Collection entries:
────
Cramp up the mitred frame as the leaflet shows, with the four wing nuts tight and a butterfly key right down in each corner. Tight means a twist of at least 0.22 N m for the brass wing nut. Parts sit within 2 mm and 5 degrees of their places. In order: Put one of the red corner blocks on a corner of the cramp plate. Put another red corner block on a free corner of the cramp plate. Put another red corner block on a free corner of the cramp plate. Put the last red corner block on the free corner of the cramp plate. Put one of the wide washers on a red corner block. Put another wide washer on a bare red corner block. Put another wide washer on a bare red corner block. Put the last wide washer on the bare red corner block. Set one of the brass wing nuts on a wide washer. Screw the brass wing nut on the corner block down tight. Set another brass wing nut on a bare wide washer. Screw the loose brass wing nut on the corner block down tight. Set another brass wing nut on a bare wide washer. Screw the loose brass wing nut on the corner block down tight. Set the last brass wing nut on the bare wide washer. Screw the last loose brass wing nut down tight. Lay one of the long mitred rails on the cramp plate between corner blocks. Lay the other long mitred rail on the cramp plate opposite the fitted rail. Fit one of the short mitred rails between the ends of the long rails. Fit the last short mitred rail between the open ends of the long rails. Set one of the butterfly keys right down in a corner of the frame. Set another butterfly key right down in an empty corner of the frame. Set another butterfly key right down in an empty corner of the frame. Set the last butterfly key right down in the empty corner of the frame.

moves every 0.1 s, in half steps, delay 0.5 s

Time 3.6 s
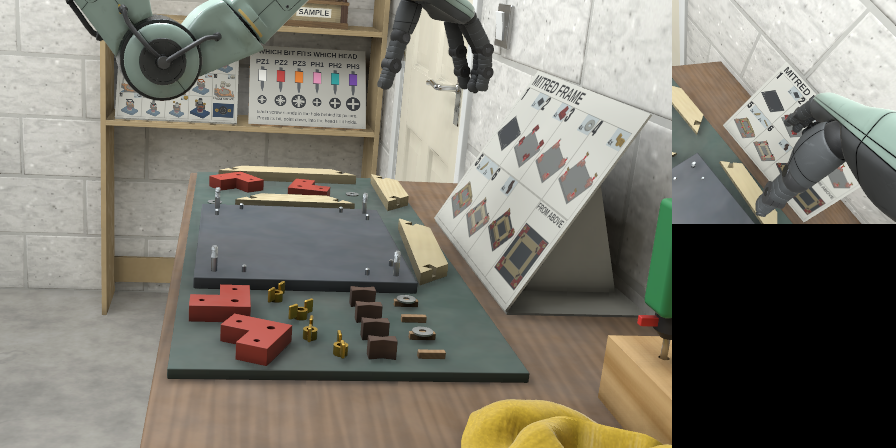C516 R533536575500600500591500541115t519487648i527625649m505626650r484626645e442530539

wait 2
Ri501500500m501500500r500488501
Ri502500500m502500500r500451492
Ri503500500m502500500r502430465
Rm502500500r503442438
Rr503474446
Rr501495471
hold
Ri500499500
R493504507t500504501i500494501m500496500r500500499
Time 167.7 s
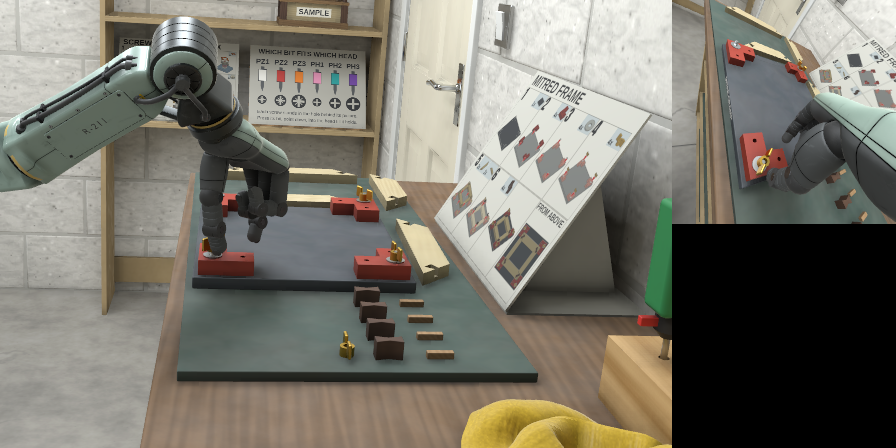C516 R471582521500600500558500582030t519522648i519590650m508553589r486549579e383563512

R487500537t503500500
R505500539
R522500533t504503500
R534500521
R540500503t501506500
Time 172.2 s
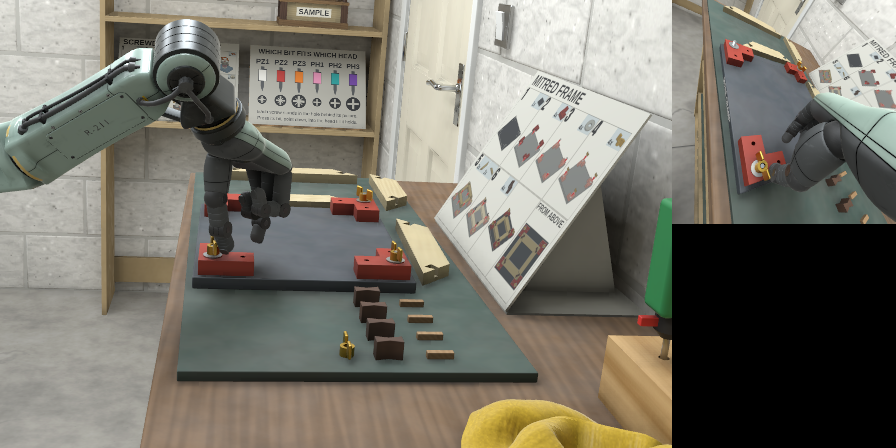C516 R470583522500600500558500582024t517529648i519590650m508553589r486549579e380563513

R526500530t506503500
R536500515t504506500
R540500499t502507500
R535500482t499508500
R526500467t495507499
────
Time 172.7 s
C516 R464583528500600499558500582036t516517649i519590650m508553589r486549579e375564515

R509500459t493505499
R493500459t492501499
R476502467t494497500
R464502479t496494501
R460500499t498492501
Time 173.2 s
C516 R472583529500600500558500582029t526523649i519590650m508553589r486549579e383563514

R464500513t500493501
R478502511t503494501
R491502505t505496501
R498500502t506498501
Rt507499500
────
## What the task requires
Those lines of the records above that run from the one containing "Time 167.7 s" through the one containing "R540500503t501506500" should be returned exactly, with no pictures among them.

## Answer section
Time 167.7 s
C516 R471582521500600500558500582030t519522648i519590650m508553589r486549579e383563512

R487500537t503500500
R505500539
R522500533t504503500
R534500521
R540500503t501506500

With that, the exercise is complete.